Dynamic NMR Studies

With regard to a stereoselection in catalysis, the dynamics in solution are relevant. To this end, the temperature dependent dynamics of ^MeO1-py, ^Et1-py and ^Ar1-py have been reported previously. In all cases only one dynamic process – indicated by an inequivalence of the aryl substituents at low temperatures – has been observed and assigned to the ring-inversion without further evidence.^21,25,28 In order to shed light on the timescale of the relevant molecular motions various temperature dependent NMR studies (-90 °C to 130 °C) were conducted with the free ligands ^X(P^O)H, the corresponding salts ^X(P^O)M and the methyl complexes ^X1.
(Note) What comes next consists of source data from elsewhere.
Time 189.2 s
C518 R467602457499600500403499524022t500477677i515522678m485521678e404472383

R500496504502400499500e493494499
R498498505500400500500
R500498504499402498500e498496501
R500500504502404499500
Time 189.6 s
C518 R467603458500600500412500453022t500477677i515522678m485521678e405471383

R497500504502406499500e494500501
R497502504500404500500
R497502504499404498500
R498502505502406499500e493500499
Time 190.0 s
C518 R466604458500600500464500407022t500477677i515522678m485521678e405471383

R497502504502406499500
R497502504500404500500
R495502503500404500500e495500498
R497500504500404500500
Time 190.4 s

For the protonated ligand ^MeO(P^O)H no change in the spectrum is observed at temperatures down to -90 °C implying that still all molecular motions are fast. For the sodium salt ^MeO(P^O)Na the anisyl moieties are inequivalent at -90 °C (Figure 5-8), but only one diastereomer is detected as the compound exhibits only one ³¹P NMR resonance. Here, it is assumed that the interconversion between two enantiomers is slow rendering the aryl moieties inequivalent and that either only a single exo₃/exo₂ conformation is populated or rather unlikely that the interconversion between these conformations is still fast. The similar shift of the anisyl ortho protons H_12a and H_12b (6.64/6.32 ppm, Figure 5-8, Table 5-1), which is a measure for the exo₂ content, indicates that probably only the exo₃ configuration is populated, as it was also observed for PAr₂Ar’ phosphines.^150,151 This can be confirmed by a

1H, ¹H ROESY spectrum at -80 °C showing NOE-correlations between the sulfonic acid ortho proton H₃ to both the anisyl ortho protons H_12a and H_12b (Figure 5-9), and is also in line with the solid state structure of ^MeO(P^O)HNEt3.¹⁴⁹

Figure 5-8. Variable temperature ¹H NMR spectra (400 MHz, CD3OD) of ^MeO(P^O)Na and ^MeO1.

Figure 5-9. ¹H,¹H ROESY spectra (CD3OD, -80 °C) of ^MeO(P^O)Na (left) and ^MeO1 (right) for conformational analysis, evidencing an exo3 (left), respectively an exo2 (right) configuration.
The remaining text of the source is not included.